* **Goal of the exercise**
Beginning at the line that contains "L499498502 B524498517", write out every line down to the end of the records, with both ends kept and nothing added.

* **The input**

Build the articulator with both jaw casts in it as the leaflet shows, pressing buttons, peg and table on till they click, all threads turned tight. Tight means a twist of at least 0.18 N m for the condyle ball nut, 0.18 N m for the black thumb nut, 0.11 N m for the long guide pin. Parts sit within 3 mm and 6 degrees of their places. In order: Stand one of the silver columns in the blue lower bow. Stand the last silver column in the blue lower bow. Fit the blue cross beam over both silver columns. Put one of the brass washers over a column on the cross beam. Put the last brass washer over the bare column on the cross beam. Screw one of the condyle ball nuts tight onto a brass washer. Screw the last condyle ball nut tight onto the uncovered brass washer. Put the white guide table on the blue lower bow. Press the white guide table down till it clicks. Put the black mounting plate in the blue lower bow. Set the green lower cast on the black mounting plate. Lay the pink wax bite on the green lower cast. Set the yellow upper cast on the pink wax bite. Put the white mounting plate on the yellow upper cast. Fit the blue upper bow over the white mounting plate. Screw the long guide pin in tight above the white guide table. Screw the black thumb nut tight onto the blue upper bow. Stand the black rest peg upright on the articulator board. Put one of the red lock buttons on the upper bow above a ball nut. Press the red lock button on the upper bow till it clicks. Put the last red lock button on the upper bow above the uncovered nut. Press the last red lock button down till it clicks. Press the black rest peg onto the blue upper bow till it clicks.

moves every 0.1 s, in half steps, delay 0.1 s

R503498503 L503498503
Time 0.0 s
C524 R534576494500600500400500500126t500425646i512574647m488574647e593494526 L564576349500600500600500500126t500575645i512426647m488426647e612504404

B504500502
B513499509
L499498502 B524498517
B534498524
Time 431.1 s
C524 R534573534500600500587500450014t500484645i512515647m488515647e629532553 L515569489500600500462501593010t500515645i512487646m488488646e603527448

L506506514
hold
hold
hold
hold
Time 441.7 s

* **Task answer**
L499498502 B524498517
B534498524
Time 431.1 s
C524 R534573534500600500587500450014t500484645i512515647m488515647e629532553 L515569489500600500462501593010t500515645i512487646m488488646e603527448

L506506514
hold
hold
hold
hold
Time 441.7 s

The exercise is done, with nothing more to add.